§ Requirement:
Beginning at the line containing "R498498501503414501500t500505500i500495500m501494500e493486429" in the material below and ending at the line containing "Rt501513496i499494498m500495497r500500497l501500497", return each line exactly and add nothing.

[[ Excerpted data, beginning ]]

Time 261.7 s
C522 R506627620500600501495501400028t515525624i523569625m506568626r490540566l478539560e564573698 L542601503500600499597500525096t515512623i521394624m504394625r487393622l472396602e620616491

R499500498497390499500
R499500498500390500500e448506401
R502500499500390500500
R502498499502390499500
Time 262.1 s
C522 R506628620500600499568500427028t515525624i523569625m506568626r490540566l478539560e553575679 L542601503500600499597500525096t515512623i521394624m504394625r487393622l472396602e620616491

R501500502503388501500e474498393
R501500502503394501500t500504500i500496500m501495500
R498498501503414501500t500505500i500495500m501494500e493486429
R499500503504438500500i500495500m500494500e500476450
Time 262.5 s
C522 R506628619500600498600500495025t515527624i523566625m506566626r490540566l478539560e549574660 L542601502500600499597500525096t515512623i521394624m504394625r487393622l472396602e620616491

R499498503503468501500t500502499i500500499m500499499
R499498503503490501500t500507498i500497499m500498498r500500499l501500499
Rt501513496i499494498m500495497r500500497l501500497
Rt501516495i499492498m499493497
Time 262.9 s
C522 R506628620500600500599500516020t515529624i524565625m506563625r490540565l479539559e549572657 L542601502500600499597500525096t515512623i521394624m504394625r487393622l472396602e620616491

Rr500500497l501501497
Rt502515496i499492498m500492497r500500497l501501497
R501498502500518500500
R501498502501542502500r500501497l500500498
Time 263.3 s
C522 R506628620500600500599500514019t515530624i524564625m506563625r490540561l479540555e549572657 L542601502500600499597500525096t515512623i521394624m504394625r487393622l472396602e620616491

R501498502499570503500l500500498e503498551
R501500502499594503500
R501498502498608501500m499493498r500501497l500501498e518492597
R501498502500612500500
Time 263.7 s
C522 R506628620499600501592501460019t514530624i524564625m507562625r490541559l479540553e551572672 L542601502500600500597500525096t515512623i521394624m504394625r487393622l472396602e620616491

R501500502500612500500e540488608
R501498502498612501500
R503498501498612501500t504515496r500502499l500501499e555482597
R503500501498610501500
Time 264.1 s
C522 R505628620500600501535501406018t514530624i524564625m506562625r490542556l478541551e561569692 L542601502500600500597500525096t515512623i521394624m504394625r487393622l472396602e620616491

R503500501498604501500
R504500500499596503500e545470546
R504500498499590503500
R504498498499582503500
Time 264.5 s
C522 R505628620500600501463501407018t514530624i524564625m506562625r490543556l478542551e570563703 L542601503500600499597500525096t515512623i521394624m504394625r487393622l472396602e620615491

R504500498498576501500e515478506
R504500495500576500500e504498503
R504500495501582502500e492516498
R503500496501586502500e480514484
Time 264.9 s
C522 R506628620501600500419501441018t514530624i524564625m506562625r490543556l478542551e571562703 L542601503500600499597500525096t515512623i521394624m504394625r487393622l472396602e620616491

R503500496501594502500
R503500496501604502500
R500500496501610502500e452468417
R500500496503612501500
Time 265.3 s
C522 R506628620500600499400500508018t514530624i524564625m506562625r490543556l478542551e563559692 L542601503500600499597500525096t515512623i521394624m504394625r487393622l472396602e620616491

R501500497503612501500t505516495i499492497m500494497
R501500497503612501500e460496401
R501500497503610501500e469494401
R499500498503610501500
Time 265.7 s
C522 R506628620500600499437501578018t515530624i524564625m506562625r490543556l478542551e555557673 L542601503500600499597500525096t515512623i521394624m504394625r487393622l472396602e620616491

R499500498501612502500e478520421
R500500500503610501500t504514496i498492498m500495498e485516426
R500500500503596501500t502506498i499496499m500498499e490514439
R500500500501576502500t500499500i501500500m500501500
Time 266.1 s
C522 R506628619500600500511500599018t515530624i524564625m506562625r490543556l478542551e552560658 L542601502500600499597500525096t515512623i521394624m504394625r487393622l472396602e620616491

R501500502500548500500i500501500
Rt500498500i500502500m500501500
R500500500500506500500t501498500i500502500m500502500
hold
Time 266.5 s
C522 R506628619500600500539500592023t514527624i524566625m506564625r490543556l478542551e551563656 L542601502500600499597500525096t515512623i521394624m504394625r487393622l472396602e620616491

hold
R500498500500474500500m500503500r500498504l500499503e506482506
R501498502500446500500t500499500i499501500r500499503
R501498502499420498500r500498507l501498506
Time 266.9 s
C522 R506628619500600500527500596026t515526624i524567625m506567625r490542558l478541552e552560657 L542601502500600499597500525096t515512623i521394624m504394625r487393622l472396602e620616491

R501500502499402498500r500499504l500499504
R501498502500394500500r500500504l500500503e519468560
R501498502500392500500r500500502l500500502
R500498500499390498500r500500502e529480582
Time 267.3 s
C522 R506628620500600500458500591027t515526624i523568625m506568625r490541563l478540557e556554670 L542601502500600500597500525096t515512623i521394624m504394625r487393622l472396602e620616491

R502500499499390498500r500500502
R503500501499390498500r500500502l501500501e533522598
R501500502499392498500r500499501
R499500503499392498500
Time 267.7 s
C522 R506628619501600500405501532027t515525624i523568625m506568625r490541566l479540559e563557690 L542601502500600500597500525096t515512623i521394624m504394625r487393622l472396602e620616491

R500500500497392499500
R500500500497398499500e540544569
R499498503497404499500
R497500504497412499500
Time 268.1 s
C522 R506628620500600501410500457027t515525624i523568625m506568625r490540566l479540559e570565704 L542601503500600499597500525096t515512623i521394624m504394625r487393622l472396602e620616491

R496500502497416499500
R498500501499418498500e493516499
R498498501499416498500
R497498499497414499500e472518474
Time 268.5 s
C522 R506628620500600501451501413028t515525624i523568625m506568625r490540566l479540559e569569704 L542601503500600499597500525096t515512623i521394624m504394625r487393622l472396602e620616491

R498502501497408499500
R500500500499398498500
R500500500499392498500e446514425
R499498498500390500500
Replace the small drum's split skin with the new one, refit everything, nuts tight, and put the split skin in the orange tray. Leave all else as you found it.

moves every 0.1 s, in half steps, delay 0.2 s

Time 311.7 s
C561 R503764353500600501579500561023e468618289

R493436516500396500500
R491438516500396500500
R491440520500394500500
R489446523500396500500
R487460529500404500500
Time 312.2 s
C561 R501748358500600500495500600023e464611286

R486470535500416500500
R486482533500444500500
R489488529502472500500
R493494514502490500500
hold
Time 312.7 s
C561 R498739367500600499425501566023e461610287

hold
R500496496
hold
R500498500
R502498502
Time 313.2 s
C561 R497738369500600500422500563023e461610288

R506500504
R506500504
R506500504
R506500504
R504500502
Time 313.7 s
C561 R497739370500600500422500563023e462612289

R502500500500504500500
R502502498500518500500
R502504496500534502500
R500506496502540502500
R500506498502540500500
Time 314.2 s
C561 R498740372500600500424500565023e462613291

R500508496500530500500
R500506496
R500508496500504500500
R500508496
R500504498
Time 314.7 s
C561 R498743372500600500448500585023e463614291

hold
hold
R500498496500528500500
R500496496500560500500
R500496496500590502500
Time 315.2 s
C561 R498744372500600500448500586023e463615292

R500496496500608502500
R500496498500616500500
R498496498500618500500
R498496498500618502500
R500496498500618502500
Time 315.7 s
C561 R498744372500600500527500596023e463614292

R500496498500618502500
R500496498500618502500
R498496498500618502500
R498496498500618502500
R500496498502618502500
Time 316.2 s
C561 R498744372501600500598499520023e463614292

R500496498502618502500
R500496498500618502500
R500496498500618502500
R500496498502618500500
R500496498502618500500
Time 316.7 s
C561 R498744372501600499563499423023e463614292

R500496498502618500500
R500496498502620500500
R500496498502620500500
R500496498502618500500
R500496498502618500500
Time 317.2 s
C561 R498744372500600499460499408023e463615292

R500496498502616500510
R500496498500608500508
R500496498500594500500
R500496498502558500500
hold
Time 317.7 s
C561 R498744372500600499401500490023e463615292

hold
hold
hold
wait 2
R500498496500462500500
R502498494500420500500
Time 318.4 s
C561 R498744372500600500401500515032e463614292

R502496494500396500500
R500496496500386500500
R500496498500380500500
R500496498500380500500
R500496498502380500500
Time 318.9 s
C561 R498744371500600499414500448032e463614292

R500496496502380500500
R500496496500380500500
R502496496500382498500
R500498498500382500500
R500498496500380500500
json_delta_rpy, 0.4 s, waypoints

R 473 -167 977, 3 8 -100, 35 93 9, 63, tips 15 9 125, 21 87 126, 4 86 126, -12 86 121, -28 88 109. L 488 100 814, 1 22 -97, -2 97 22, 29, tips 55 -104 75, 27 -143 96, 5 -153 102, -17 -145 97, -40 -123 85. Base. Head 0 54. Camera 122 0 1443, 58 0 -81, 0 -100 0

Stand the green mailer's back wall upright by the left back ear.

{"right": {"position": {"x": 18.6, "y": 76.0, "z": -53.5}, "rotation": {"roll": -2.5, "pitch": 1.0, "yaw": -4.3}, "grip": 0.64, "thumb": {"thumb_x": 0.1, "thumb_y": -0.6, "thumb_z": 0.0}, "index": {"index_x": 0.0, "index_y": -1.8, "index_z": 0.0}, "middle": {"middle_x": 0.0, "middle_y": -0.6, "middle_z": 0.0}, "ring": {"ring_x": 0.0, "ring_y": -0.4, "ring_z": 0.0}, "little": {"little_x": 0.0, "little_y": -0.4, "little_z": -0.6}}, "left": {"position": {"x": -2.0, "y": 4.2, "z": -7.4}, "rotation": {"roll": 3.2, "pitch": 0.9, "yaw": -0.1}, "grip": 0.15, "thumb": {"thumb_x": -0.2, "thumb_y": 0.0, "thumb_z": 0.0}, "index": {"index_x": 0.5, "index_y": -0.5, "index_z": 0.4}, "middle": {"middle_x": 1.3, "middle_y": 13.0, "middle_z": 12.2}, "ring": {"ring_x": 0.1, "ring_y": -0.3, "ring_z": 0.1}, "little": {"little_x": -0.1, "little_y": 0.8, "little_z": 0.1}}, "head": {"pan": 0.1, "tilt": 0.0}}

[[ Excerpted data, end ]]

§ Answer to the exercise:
R498498501503414501500t500505500i500495500m501494500e493486429
R499500503504438500500i500495500m500494500e500476450
Time 262.5 s
C522 R506628619500600498600500495025t515527624i523566625m506566626r490540566l478539560e549574660 L542601502500600499597500525096t515512623i521394624m504394625r487393622l472396602e620616491

R499498503503468501500t500502499i500500499m500499499
R499498503503490501500t500507498i500497499m500498498r500500499l501500499
Rt501513496i499494498m500495497r500500497l501500497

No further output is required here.